Evicted: Poverty and Profit in the American City is not a book of journalism, as it might seem at first. Demond is a sociologist, and he studied poverty and eviction as part of his graduate work. Although he’s a good writer, he’s first a scholar. A very detailed chapter at the end of the book explains his methodology, which was to live with his subjects, and helps readers understand ethnography.

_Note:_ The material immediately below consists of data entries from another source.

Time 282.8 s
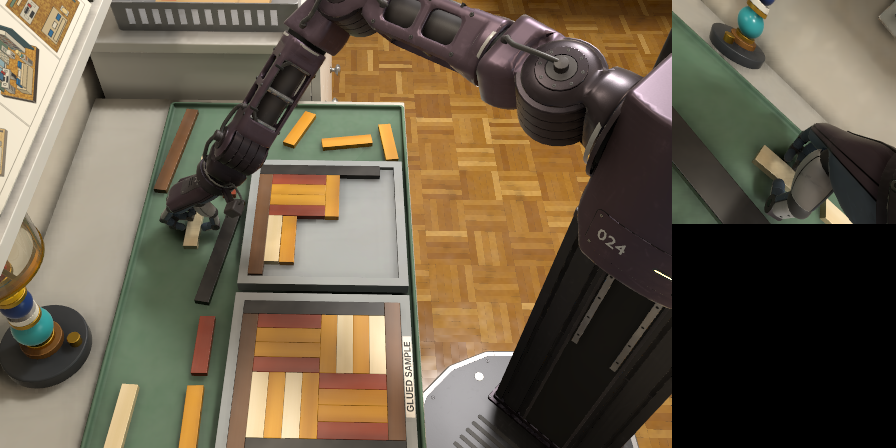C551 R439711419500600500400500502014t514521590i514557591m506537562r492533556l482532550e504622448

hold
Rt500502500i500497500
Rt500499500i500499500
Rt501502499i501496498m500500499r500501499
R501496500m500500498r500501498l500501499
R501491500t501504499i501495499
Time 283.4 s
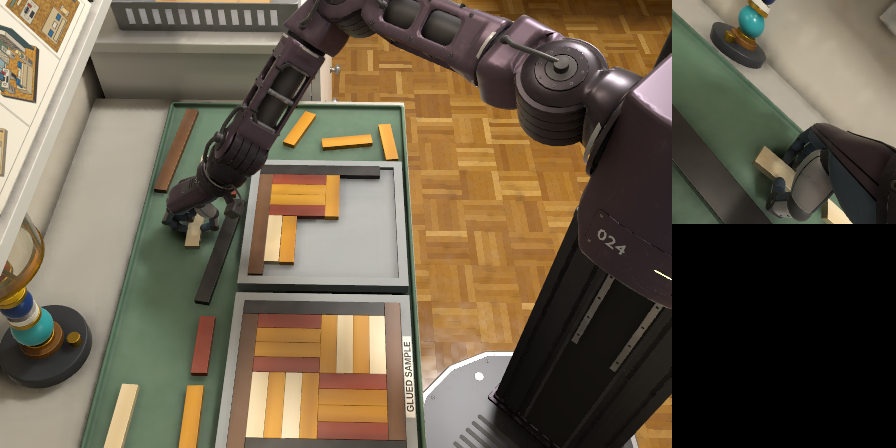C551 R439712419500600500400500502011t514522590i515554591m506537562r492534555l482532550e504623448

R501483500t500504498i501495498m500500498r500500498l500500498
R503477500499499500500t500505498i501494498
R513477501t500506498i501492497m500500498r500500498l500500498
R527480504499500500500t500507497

The book is an honest look at yet another entirely broken system in American society. Just as Ghost of the Innocent Man revealed how the justice system is stacked against poor defendants and favors jury decisions, privileging them over errors in evidence gathering that can condemn innocent people to decades in jail, Evicted explains how the entire system of poverty housing — landlords who are free to leave property in disrepair and charge poor people 70-80% of their income for substandard housing, police who prefer and even encourage landlords to evict nuisance tenants who call the police too much (including battered women), lawmakers who decided long ago that families with children are not a protected class, leaving a loophole for building owners to refuse to rent to moms and kids — is stacked against the poor.

It leaves its mark for generations, as children who grow up in families relegated to poverty housing and shelters are undernourished, under educated (one boy in the book changed schools something like five times in a school year), under resourced as their parents often lose jobs as a result of having unstable housing, and often without their relatives. It breaks apart neighborhoods where transience bears indifference and impermanence.

This book will haunt you. I have honestly not been able to think of anything else for days. On Friday I actually imagined what it would be like to dump roaches in a slumlord’s clean kitchen, clog their toilets, and cut off their heat so they could taste what it’s like for their tenants. I think I’m going to be angry for some time to come. Desmond sums up the core of the issue this way: “Eviction does not simply drop poor families into a dark valley, a trying yet relatively brief detour on life’s journey. It fundamentally redirects their way, casting them onto a different, and much more difficult, path. Eviction is a cause, not just a condition, of poverty.”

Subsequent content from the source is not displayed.